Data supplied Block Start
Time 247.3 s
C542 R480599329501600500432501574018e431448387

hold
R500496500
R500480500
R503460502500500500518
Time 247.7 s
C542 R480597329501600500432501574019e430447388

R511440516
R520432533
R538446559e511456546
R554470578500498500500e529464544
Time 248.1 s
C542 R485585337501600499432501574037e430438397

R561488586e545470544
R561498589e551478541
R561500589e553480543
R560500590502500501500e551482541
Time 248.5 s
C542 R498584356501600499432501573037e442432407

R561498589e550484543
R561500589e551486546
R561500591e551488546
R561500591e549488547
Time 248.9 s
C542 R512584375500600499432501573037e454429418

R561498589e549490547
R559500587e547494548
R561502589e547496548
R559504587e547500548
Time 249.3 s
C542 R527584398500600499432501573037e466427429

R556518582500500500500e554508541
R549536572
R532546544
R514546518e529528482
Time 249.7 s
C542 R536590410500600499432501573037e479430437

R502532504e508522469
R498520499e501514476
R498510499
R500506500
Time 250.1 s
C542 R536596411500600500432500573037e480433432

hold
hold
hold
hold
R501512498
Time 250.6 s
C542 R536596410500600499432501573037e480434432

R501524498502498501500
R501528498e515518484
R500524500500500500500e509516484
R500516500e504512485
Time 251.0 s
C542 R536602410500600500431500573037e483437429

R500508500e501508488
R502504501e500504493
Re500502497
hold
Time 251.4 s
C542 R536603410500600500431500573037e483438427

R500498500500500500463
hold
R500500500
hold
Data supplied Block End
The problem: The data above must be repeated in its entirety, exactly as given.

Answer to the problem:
Time 247.3 s
C542 R480599329501600500432501574018e431448387

hold
R500496500
R500480500
R503460502500500500518
Time 247.7 s
C542 R480597329501600500432501574019e430447388

R511440516
R520432533
R538446559e511456546
R554470578500498500500e529464544
Time 248.1 s
C542 R485585337501600499432501574037e430438397

R561488586e545470544
R561498589e551478541
R561500589e553480543
R560500590502500501500e551482541
Time 248.5 s
C542 R498584356501600499432501573037e442432407

R561498589e550484543
R561500589e551486546
R561500591e551488546
R561500591e549488547
Time 248.9 s
C542 R512584375500600499432501573037e454429418

R561498589e549490547
R559500587e547494548
R561502589e547496548
R559504587e547500548
Time 249.3 s
C542 R527584398500600499432501573037e466427429

R556518582500500500500e554508541
R549536572
R532546544
R514546518e529528482
Time 249.7 s
C542 R536590410500600499432501573037e479430437

R502532504e508522469
R498520499e501514476
R498510499
R500506500
Time 250.1 s
C542 R536596411500600500432500573037e480433432

hold
hold
hold
hold
R501512498
Time 250.6 s
C542 R536596410500600499432501573037e480434432

R501524498502498501500
R501528498e515518484
R500524500500500500500e509516484
R500516500e504512485
Time 251.0 s
C542 R536602410500600500431500573037e483437429

R500508500e501508488
R502504501e500504493
Re500502497
hold
Time 251.4 s
C542 R536603410500600500431500573037e483438427

R500498500500500500463
hold
R500500500
hold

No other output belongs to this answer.